The evolution of data science, data engineering, and AI
The O’Reilly Data Show Podcast: A special episode to mark the 100th episode.
This episode of the Data Show marks our 100th episode. This podcast stemmed out of video interviews conducted at O’Reilly’s 2014 Foo Camp. We had a collection of friends who were key members of the data science and big data communities on hand and we decided to record short conversations with them. We originally conceived of using those initial conversations to be the basis of a regular series of video interviews. The logistics of studio interviews proved too complicated, but those Foo Camp conversations got us thinking about starting a podcast, and the Data Show was born.
To mark this milestone, my colleague Paco Nathan, co-chair of Jupytercon, turned the tables on me and asked me questions about previous Data Show episodes.

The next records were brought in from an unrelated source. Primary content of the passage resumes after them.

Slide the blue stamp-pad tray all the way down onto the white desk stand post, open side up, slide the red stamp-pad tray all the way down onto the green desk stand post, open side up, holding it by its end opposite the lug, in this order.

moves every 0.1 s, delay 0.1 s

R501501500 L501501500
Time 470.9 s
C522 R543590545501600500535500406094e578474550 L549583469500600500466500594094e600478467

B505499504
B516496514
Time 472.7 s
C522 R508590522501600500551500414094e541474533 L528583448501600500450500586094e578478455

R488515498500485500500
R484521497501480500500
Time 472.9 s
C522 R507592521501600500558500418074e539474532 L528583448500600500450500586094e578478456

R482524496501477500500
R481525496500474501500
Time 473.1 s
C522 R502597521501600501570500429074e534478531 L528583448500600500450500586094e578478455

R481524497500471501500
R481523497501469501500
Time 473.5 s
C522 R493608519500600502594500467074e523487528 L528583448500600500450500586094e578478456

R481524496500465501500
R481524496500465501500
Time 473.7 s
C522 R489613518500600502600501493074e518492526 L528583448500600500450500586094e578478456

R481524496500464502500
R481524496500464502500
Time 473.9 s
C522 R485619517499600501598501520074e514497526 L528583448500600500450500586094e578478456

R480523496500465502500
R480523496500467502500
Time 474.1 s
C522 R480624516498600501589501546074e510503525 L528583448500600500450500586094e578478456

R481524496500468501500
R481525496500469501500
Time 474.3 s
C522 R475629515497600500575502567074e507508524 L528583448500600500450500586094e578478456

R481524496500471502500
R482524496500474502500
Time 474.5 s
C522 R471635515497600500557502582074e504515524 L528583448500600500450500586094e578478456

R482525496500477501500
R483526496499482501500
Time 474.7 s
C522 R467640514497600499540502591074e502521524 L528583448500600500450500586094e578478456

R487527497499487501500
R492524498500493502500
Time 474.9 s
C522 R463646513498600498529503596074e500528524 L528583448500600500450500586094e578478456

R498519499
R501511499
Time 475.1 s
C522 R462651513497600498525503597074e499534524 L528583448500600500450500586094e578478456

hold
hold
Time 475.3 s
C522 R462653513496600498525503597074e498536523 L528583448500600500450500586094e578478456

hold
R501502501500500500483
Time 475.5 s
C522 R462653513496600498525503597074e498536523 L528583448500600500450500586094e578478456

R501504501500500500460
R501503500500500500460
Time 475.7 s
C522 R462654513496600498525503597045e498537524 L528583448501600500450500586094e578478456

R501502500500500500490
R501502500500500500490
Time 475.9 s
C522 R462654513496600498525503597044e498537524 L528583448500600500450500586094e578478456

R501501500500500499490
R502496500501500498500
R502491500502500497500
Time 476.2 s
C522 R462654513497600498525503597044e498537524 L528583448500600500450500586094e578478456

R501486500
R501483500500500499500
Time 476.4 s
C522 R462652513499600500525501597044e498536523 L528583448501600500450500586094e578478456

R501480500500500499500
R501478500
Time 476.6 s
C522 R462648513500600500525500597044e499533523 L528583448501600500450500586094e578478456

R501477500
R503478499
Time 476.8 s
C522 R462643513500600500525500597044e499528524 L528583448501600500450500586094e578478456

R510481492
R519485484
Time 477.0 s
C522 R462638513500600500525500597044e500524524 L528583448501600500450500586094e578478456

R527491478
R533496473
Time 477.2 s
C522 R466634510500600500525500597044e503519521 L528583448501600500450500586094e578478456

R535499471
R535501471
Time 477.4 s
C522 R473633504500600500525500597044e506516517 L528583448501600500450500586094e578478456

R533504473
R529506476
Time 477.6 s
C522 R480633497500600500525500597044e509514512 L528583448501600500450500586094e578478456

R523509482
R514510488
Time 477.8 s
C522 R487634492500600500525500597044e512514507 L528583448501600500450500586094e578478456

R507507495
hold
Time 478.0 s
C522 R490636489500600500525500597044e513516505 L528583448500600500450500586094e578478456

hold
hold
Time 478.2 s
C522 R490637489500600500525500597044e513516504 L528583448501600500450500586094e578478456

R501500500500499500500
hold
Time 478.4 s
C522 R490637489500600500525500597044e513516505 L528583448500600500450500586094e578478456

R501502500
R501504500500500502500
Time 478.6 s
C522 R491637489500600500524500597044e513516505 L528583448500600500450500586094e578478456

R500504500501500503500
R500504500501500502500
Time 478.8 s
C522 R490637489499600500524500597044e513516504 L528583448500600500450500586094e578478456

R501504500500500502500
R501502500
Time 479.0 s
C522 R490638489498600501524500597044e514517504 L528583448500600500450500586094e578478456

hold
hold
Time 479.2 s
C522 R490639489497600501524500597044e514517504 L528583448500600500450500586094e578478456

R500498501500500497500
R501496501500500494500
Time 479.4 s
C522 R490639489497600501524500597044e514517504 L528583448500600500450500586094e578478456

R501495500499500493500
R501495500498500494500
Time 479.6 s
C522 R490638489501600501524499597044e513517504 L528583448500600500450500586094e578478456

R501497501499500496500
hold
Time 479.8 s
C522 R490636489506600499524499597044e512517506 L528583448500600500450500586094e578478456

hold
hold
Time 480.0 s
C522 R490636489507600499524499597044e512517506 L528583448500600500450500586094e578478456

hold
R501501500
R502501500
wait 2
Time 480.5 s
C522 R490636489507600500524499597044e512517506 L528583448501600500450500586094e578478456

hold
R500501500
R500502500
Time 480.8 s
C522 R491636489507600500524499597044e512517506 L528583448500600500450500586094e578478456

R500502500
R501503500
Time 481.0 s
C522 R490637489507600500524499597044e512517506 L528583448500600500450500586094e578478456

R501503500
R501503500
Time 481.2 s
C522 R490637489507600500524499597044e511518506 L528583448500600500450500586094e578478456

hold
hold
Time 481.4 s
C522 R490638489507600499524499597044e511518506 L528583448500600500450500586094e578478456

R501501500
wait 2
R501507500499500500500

In particular, we examined the evolution of key topics covered in this podcast: data science and machine learning, data engineering and architecture, AI, and the impact of each of these areas on businesses and companies. I’m proud of how this show has reached so many people across the world, and I’m looking forward to sharing more conversations in the future.
Here are some highlights from our conversation:
AI is more than machine learning
I think for many people machine learning is AI. I’m trying to, in the AI Conference series, convince people that a true AI system will involve many components, machine learning being one. Many of the guests I have seem to agree with that.
Evolving infrastructure for big data
In the early days of the podcast, many of the people I interacted with had Hadoop as one of the essential things in their infrastructure. I think while that might still be the case, there are more alternatives these days. I think a lot of people are going to object stores in the cloud. Another examples is that before, people maintained specialized systems. There’s still that, but people are trying to see if they can combine some of these systems, or come up with systems that can do more than one workload. For example, this whole notion in Spark of having a unified system that is able to do batch in streaming caught on during the span of this podcast.